In this paper, we present evidence that the opposite belief—an unduly pessimistic view of what monetary policy can accomplish—has been a more important source of policy errors and poor outcomes over the history of the Federal Reserve. At various times in the 1930s, faced with the Great Depression, Federal Reserve officials believed that the power of monetary policy to combat the downturn or stimulate recovery was minimal. In both the mid- and late 1970s, faced with high inflation, policymakers believed that monetary policy could not reduce inflation at any reasonable cost.
And there is evidence that in the past few years, faced with high unemployment and a weak recovery, monetary policymakers believed that policy was relatively weak and potentially costly. In each episode, the belief that monetary policy was ineffective led to a marked passivity in policymaking.

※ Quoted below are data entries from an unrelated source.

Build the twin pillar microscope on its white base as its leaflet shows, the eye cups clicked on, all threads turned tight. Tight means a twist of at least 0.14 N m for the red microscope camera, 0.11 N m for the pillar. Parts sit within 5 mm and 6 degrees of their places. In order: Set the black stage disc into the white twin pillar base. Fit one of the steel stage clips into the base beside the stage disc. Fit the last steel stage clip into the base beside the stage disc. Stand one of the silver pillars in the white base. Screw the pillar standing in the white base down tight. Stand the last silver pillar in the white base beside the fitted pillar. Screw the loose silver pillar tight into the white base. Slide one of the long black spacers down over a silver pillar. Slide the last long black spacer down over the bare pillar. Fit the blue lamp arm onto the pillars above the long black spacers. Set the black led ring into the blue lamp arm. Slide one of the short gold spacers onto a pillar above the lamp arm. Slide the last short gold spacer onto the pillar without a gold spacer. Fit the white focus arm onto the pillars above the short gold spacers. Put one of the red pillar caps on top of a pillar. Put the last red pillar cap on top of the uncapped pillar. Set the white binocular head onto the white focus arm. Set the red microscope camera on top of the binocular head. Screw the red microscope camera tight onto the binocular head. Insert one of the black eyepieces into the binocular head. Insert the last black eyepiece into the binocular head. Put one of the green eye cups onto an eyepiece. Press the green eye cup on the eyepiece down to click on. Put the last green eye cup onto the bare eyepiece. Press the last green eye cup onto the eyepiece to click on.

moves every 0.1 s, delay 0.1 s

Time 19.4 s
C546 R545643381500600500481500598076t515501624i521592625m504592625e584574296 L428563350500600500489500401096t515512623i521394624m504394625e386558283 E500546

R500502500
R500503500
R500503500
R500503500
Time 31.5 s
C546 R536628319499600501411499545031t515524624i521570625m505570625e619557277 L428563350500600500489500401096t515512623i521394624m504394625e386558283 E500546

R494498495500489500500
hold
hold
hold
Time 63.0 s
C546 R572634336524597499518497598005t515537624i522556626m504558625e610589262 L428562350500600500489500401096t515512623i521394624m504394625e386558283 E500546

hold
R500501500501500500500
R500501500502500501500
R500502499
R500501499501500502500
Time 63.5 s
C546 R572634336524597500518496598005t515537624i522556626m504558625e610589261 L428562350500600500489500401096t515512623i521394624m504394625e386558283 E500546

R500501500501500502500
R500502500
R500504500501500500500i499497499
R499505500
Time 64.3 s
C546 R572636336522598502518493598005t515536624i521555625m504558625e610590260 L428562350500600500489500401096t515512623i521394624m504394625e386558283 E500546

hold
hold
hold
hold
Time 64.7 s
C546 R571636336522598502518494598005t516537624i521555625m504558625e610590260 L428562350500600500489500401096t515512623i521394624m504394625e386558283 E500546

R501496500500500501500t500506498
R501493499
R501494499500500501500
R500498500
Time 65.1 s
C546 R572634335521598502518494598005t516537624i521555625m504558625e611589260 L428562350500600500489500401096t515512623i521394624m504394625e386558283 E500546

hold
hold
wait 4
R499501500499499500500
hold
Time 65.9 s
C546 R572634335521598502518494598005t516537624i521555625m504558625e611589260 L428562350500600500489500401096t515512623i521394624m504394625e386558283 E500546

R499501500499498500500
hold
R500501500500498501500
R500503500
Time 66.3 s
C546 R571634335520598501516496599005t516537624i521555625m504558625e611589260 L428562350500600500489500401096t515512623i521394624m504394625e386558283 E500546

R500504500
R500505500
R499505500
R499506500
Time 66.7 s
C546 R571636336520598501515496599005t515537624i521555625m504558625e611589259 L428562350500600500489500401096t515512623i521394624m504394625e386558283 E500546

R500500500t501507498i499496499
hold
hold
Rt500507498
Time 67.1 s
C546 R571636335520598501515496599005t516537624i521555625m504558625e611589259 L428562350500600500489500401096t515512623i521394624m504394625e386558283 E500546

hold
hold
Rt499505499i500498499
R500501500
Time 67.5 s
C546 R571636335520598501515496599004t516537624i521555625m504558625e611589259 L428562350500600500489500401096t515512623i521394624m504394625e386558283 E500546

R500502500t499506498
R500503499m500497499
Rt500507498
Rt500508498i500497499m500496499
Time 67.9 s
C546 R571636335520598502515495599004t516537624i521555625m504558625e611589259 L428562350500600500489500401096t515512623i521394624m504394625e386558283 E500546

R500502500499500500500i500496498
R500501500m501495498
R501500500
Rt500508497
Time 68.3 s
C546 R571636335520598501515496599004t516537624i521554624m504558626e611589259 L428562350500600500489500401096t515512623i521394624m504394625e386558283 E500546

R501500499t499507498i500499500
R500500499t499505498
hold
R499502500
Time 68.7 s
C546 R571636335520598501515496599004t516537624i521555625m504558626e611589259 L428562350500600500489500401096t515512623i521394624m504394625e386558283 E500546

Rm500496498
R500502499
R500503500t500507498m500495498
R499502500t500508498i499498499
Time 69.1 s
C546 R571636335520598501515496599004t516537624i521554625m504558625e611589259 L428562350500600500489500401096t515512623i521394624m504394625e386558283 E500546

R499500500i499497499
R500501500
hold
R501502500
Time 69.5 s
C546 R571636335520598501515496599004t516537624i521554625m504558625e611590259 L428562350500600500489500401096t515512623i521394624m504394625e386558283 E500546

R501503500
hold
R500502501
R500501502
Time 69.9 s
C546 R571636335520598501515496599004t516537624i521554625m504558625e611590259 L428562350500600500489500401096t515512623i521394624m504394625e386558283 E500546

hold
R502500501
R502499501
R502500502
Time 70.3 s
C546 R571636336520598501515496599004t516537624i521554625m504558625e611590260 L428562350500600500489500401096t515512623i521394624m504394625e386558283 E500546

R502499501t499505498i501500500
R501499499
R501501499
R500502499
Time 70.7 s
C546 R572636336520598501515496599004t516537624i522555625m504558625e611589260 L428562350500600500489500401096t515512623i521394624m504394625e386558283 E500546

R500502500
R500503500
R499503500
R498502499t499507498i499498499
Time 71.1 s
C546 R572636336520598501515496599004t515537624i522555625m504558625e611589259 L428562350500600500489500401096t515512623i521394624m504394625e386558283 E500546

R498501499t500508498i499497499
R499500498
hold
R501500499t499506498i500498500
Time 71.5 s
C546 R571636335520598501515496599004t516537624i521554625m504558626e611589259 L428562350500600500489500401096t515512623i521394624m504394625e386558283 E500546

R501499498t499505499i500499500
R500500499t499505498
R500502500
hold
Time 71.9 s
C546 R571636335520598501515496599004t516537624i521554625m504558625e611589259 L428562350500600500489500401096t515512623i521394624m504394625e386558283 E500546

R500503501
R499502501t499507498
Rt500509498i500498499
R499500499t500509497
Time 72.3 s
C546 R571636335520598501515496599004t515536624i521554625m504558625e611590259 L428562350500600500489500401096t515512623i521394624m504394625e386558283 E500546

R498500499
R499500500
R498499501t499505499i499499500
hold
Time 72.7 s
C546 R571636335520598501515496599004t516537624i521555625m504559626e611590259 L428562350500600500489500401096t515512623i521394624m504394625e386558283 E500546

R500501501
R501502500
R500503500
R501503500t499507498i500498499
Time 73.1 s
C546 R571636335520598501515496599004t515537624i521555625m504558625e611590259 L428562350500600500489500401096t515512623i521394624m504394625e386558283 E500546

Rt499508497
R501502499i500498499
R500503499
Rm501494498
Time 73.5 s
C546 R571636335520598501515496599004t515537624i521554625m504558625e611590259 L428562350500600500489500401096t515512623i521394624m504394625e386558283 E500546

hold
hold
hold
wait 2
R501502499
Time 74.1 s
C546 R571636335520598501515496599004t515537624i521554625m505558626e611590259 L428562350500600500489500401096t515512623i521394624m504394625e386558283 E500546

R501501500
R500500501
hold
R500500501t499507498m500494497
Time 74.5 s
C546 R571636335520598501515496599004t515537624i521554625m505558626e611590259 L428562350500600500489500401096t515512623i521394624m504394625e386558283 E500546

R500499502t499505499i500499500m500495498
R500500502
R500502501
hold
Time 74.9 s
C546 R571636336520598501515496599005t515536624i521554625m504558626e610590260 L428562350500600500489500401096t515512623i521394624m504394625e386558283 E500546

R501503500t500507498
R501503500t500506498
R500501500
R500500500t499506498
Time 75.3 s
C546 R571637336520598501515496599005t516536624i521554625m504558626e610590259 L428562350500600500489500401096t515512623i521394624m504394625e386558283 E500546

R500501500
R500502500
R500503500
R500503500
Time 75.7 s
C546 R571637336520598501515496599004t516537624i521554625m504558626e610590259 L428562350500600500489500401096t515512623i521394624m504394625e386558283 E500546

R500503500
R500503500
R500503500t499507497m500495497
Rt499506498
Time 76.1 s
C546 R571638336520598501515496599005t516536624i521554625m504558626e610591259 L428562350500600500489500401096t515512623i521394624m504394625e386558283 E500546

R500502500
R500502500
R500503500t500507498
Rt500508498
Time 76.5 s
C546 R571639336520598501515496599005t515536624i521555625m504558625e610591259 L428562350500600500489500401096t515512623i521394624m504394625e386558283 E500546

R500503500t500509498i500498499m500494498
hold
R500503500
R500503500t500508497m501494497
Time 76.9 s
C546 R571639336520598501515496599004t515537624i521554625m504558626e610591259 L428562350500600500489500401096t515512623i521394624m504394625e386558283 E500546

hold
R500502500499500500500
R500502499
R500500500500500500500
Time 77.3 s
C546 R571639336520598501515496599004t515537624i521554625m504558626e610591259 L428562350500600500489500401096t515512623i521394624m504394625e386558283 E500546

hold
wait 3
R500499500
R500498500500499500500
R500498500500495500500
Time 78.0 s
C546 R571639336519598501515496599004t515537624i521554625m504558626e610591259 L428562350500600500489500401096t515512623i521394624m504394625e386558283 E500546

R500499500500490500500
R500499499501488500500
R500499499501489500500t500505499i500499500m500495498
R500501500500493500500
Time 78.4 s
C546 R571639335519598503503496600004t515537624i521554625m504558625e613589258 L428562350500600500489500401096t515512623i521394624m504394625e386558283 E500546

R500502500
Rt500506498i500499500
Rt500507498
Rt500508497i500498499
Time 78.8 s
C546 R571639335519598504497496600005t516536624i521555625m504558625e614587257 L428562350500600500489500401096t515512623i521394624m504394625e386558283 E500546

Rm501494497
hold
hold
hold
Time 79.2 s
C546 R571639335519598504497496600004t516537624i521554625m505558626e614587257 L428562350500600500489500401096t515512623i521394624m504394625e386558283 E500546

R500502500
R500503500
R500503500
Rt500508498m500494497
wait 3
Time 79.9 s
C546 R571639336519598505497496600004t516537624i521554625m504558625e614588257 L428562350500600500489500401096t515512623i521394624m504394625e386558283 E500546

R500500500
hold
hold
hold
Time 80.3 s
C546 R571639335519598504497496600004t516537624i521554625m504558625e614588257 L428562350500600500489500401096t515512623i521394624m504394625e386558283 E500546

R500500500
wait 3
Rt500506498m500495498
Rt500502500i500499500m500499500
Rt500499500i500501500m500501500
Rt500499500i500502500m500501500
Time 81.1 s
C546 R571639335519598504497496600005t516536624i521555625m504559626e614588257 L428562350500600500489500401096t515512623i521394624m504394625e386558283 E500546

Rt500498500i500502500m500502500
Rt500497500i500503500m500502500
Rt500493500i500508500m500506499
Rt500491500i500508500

Romer and Romer pointedly criticize Fed Chairman Ben Bernanke and other Fed board members for their public views, mildly reminiscent of the 1930s Fed, that “monetary policy tools are not very effective and potentially costly.” As such, they are encouraged by the recent Fed move to target unemployment and indefinitely continue its bond buying strategy until that target is hit as long as inflation remains anchored. (Christina Romer has advocated the Fed switch to NGDP level targeting, so this is hardly surprising.) Romer and Romer:
The view that hubris can cause central bankers to do great harm clearly has an important element of truth. A belief that monetary policy can achieve something it cannot—such as stable low inflation together with below-normal unemployment—can lead to the pursuit of reckless policies that do considerable damage.
But the hundred years of Federal Reserve history show that humility can also cause large harms. In the 1930s, excessive pessimism about the power of expansionary monetary policy and about its potential costs caused monetary policymakers to do little to combat the Great Depression or promote recovery. I … We have stressed that it is too soon to reach conclusions about recent developments. But, faced with persistent high unemployment and below-target inflation, beliefs that the benefits of expansion are small and the costs potentially large appear to have led monetary policymakers to eschew more aggressive expansionary policy in much of 2010 and 2011. In hind-sight, these beliefs may be judged too pessimistic. …
One possible conclusion is that a central banker should have a balance of humility and hubris. A central banker needs to have a sound knowledge of both the limitations and the powers of monetary policy. Thus, the most important characteristic to look for in central bankers is not their inherent optimism or pessimism about the effectiveness of monetary policy, but rather their understanding of how the economy works and the possible contribution of policy.
The Romer and Romer paper is part of the annual meeting of the American Economic Association. The duo also write another excellent paper on monetary policy, “Friedman and Schwartz’s Monetary Explanation of the Great Depression: Old Challenges and New Evidence.” In it, Romer and Romer establish a link between monetary shocks and expectations of deflation in the central years of the downturn—1930 and 1931–by examining the business press of the era:
We find evidence that these professional observers did indeed expect deflation in substantial part because of Federal Reserve behavior and monetary contraction. This suggests that monetary shocks in the Depression may have affected output and employment by raising real interest rates.